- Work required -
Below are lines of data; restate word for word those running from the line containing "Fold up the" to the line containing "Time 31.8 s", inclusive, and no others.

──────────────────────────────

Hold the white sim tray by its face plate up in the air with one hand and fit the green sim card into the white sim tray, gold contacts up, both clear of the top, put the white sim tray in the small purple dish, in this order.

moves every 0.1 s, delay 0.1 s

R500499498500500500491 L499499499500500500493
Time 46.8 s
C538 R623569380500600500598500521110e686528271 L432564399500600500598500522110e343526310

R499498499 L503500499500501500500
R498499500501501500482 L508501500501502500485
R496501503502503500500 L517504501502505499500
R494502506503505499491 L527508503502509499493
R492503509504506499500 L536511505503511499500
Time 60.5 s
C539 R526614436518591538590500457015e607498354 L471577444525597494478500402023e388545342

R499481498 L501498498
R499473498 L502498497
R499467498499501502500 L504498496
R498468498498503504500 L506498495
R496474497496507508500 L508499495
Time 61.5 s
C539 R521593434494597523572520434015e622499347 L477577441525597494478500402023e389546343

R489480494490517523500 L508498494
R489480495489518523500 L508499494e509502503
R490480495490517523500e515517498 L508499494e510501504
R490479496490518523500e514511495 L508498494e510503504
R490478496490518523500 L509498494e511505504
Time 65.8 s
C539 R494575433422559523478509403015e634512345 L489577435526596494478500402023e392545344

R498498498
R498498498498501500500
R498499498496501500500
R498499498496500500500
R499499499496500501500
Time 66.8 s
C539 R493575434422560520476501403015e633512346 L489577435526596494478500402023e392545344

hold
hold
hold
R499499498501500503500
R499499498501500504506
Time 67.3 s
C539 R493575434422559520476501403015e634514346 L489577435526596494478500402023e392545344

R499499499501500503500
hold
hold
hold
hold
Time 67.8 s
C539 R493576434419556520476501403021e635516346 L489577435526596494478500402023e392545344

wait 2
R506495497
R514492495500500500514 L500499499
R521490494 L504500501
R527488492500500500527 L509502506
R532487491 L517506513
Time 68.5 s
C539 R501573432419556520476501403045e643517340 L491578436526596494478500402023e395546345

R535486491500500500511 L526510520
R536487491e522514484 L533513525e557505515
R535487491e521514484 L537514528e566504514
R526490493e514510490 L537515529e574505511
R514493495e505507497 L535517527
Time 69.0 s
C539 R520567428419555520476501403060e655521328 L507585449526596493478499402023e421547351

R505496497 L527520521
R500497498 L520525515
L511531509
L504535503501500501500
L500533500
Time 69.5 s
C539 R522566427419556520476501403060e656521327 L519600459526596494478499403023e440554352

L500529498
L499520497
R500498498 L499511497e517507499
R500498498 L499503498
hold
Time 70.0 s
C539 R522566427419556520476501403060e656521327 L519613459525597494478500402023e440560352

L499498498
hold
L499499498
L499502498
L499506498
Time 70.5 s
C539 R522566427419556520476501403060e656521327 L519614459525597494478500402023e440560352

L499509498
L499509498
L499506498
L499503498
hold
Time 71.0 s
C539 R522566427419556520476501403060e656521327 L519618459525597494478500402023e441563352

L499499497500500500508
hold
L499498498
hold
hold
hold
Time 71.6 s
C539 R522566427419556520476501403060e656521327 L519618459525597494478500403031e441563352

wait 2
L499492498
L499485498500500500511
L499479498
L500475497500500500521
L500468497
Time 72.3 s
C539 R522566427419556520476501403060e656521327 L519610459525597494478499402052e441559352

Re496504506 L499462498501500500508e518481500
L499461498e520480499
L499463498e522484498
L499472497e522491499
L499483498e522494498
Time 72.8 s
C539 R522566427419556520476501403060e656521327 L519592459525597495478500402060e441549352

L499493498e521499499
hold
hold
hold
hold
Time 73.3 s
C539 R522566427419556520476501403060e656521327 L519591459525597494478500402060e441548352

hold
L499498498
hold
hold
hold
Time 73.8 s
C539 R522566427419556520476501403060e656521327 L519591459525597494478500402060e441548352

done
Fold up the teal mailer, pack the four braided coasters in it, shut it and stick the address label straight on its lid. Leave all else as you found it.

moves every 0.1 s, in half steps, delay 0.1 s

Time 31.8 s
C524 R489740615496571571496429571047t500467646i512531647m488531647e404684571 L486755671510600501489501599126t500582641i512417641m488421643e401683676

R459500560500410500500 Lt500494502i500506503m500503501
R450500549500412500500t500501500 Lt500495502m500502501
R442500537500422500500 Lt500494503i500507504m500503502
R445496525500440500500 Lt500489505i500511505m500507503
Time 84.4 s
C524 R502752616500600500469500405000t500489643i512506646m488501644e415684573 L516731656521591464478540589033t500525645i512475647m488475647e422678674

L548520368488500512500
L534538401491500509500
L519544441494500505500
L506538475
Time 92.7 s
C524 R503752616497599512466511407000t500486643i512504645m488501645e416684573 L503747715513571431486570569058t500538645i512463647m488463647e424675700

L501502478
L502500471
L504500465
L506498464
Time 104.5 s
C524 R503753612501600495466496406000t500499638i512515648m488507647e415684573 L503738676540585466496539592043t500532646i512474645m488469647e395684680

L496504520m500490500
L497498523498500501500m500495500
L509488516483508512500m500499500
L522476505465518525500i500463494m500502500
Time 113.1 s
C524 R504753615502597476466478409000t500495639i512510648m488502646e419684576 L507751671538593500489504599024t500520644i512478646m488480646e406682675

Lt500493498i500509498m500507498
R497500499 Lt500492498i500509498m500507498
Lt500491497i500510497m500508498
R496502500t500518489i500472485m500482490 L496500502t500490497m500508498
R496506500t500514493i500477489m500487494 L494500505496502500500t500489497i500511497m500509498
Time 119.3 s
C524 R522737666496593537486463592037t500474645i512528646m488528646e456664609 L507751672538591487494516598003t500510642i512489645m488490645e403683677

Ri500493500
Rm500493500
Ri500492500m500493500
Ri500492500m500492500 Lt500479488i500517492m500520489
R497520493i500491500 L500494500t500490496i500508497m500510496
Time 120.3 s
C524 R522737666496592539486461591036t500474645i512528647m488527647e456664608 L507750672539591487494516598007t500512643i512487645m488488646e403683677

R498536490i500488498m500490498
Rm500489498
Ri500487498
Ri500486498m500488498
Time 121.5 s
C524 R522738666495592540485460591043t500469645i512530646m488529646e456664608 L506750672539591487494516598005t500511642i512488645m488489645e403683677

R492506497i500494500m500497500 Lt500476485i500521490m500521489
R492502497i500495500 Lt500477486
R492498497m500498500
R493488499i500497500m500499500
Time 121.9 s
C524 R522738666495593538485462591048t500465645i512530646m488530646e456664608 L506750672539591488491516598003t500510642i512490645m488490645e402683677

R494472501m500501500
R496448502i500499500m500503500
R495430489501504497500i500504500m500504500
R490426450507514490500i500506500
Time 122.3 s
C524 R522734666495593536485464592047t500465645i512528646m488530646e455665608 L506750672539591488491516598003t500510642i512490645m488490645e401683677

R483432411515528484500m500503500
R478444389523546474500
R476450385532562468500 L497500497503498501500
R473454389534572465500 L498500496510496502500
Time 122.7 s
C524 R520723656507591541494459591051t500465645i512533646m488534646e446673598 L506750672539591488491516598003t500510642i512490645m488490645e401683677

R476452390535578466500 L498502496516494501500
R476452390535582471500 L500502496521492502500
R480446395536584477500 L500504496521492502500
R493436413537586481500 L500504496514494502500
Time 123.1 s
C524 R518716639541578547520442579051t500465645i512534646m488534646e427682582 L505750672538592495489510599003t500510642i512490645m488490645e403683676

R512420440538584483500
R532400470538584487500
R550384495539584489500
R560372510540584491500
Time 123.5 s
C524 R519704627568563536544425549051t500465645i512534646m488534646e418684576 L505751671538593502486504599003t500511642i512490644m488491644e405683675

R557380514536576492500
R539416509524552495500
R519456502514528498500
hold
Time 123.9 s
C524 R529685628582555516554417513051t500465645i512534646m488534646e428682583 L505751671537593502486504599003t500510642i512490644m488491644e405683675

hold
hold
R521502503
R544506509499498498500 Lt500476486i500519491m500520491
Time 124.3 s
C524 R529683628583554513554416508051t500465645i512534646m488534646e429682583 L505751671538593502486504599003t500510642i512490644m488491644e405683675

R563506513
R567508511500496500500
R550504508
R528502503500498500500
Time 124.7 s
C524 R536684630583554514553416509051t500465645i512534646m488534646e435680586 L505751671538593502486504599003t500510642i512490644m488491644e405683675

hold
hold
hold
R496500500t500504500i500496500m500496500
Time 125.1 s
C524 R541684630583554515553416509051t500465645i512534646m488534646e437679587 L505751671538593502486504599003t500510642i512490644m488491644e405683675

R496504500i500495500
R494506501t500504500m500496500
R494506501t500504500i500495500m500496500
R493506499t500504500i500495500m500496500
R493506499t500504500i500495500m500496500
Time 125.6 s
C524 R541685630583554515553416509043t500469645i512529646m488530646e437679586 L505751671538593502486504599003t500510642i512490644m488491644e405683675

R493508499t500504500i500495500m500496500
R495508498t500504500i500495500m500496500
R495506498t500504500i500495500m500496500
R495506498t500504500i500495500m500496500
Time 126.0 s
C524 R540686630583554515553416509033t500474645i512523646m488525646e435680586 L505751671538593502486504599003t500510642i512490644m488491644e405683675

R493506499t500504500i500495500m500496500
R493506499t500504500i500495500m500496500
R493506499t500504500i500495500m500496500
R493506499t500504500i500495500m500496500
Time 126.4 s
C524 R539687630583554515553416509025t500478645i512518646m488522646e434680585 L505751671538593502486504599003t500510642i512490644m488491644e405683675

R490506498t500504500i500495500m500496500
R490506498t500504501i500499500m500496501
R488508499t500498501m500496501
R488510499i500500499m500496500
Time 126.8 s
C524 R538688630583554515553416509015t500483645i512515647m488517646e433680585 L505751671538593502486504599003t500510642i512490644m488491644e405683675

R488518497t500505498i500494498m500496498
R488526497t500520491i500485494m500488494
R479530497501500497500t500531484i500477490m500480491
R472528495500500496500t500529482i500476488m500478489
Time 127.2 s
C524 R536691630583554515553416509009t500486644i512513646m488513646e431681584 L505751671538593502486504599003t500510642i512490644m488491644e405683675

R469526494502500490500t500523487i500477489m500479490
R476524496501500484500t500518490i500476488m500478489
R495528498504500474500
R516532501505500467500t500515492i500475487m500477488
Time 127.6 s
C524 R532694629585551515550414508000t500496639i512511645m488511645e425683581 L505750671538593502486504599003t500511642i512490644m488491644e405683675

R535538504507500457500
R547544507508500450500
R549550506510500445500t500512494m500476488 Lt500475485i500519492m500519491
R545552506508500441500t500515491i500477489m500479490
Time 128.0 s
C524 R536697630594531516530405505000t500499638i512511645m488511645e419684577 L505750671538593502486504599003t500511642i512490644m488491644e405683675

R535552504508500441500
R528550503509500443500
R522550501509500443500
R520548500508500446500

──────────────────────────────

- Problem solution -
Fold up the teal mailer, pack the four braided coasters in it, shut it and stick the address label straight on its lid. Leave all else as you found it.

moves every 0.1 s, in half steps, delay 0.1 s

Time 31.8 s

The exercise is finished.